Репертуар театра «Новая опера» обогатился шедевром эпохи бельканто – оперой Гаэтано Доницетти «Любовный напиток». Сочинения достойно исполнили солисты и оркестр театра (дирижер Эри Клас), а спектакль получился веселым и ярким (художник Вячеслав Окунев). Только вот не тема любовного напитка волновала создателей спектакля. Режиссер Юрий Александров, автор постановки, предложил зрителям сакраментальный вопрос: каким должен быть оперный театр сегодня? Сам он считает, что оперный театр должен быть апологетом красоты. Эта позиция и стала коренной в его новой (в творческом багаже режиссера уже третьей) постановке «Любовного напитка». Предлагая зрителю сделать свой выбор, Александров имеет в виду некую «войну подходов» к опере, сражения на полях которой, по мнению режиссера, охватили Москву. Так, «Любовный напиток», знаменитая опера, где в комической манере обыгрывается идея волшебного зелья из легенды о Тристане и Изольде, решена в двух сценических аспектах. Первый из них (начало и счастливый финал) призван, как считает сам Александров, изобразить «театр, живущий по законам красоты, немножко старомодный, но потрясающе яркий и вдохновляющий». На деле это выражается в том, что в помпезных, почти сталинских интерьерах с зеркальным куполом разворачивается что-то вроде богатого венецианского карнавала: хор в роскошных дорогущих костюмах, Адина (Ольга Мирошникова) и вовсе выезжает в какой-то немыслимой сверкающей карете, напоминающей бронетранспортер. От всего этого блеска начинает сводить зубы уже на третьей минуте. Спасибо лекарю-шарлатану Дулькамаре (Олег Диденко), который выходит из зала и прекращает все это безобразие со словами: «Что за чушь!»
Дальше место действия кардинально меняется. И тут мы уже имеем дело со вторым режиссерским аспектом – «жизнь – примитивная и однообразная, вторгающаяся в эту красоту» – в виде обшарпанного двора, кишащего всяким сбродом: пьяницами, девицами поведения легкого и не очень. С играющим патефоном и криками «рыба!», разумеется. И действие, соответственно, разворачивается по примитивным законам жизни. Влюбленный в Адину Неморино (Михаил Губский) напился «любовного напитка» (или известного сорокаградусного зелья). Адина рассердилась и предпочла другого. За еще один глоток «нектара любви» Неморино сдался в рекруты сопернику Белькоре (Илья Кузьмин). Происходящие на сцене перипетии больше всего напоминают веселый советский капустник на злободневную тему.

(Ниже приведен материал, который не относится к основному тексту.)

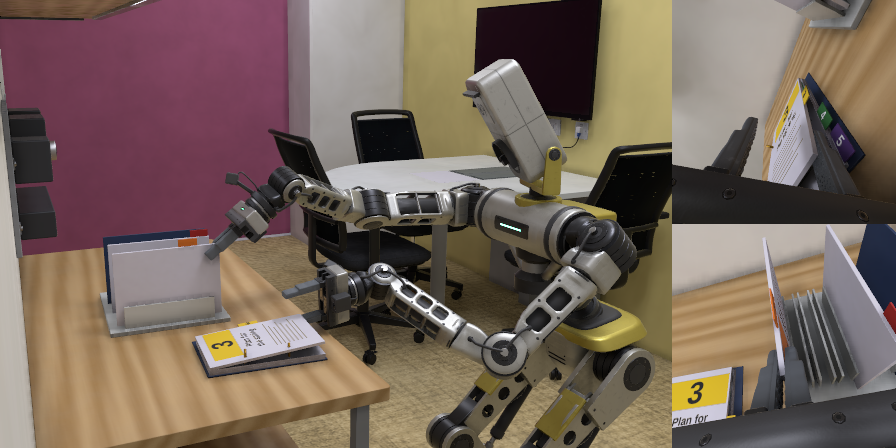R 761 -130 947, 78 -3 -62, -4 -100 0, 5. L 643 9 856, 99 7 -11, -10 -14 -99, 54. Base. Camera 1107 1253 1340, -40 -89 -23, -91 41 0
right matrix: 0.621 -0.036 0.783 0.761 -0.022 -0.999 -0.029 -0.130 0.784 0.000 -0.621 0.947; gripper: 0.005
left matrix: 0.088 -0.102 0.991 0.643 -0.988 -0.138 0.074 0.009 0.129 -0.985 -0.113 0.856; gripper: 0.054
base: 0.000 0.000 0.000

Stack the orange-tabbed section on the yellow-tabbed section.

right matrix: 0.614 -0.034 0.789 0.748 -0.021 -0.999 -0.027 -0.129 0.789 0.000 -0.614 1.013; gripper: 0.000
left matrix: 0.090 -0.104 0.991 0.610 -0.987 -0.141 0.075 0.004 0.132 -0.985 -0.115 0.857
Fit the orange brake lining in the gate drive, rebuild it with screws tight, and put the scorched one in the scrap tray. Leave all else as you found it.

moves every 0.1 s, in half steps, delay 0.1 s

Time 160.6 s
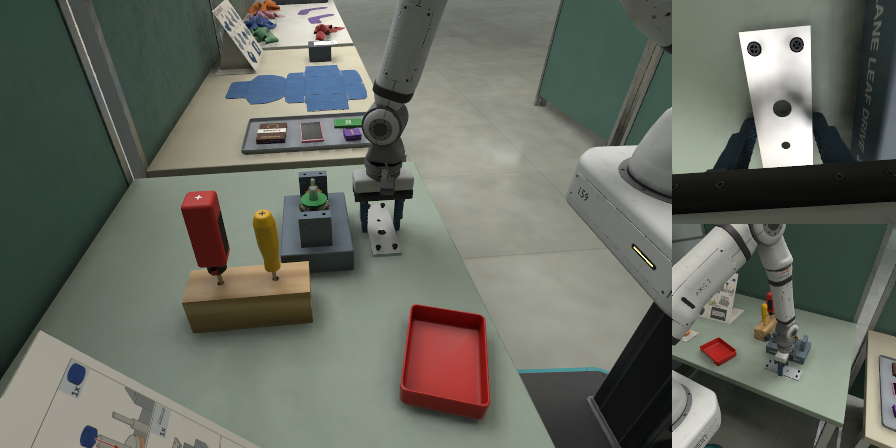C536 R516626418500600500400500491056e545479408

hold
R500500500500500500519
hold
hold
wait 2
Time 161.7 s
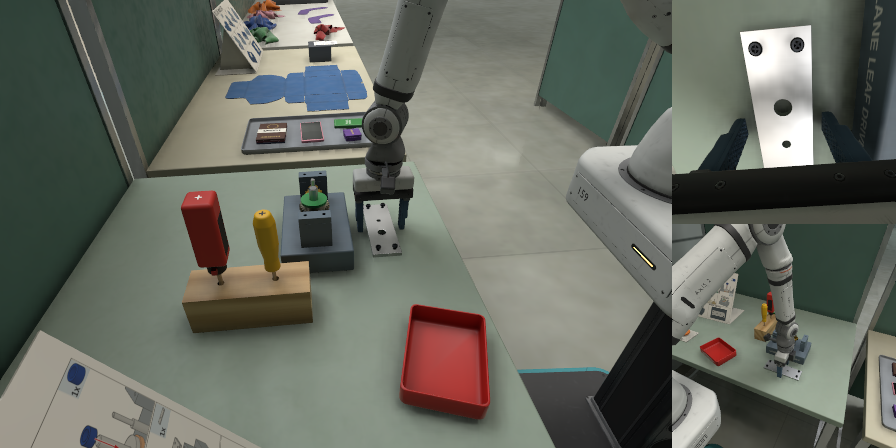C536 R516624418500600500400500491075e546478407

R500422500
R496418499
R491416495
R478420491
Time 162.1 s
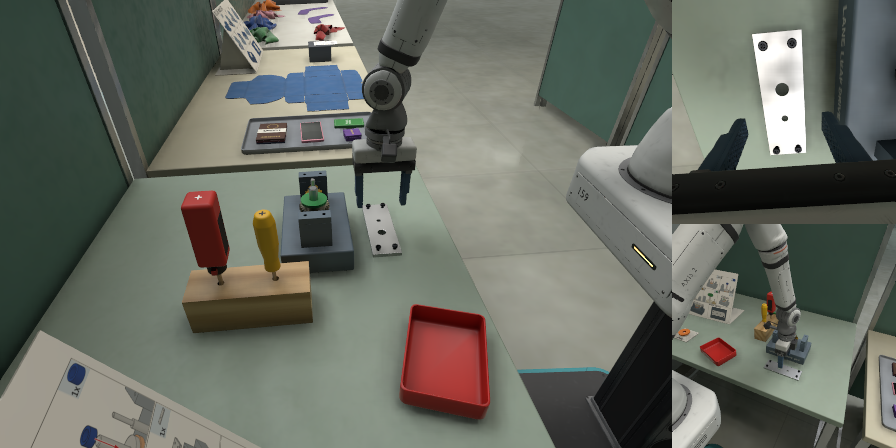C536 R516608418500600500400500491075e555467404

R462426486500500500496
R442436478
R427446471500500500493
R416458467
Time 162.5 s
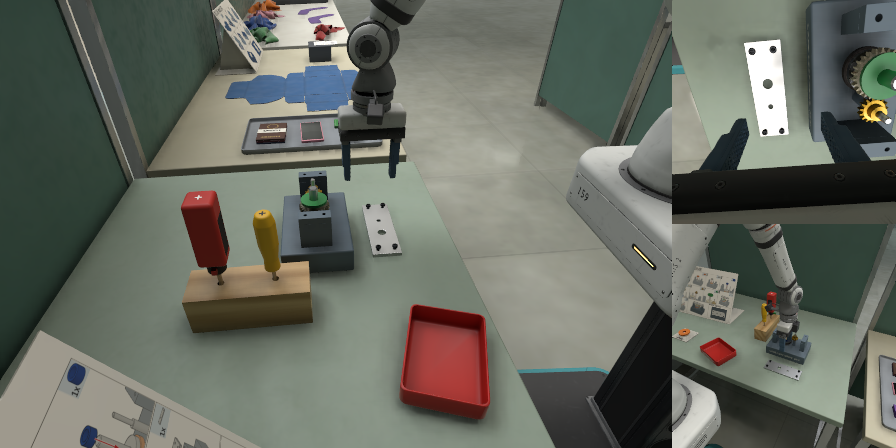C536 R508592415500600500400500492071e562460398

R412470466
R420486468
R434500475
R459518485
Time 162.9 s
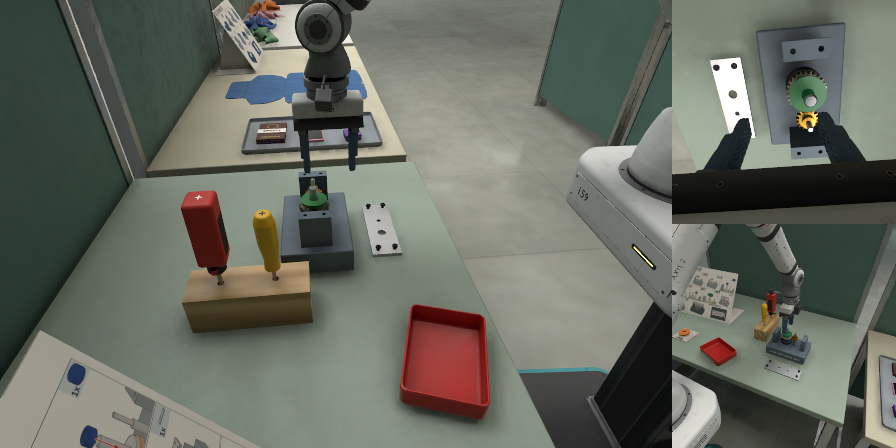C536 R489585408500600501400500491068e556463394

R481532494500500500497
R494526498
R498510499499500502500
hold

Для смысловой кульминации режиссер выбрал один из самых прекрасных моментов оперы – романс Неморино, лирично и проникновенно исполненный Михаилом Губским. Гениальная музыка Доницетти при этом звучала из уст┘ мужика в ватнике и ушанке. А на заднем плане, как тени чего-то недоступного и очень красивого (словно из другой оперы), кружились карнавальные персонажи. По мере продвижения к развязке, когда Адина разобралась в чувствах, а Белькоре проявил благородство и позволил ей выкупить контракт Неморино, сцена мало-помалу наполняется «масками», и в финальном хоре блеск и великолепие поглощают убогость и примитив.
Выбор режиссера Александрова очевиден: красивый и яркий театр ему ближе, чем псевдорежиссерские находки в примитивных ассоциациях с бытовыми реалиями. Так что свою задачу он, казалось бы, выполнил. Но выиграла ли от этого опера, милая, трогательная история о любви с по-настоящему красивой мелодичной музыкой? Как раз музыка оказалась здесь, к сожалению, на последнем плане (вспомним романс Неморино), все наивные комические ситуации опошлились бытовухой (вплоть до того, что один из дуэтов Адины и Белькоре с русским текстом больше всего походил на частушки с соответствующим содержанием), а волшебный любовный напиток и вовсе превратился в стакан водки.
Неизвестно, предусматривает ли замысел Юрия Александрова три варианта ответа, но музыкальный обозреватель «НГ» ставит галочку в графе «против обоих кандидатов» и выбирает живой, а не условный оперный театр, осмысленный, и прежде всего обусловленные музыкой новации.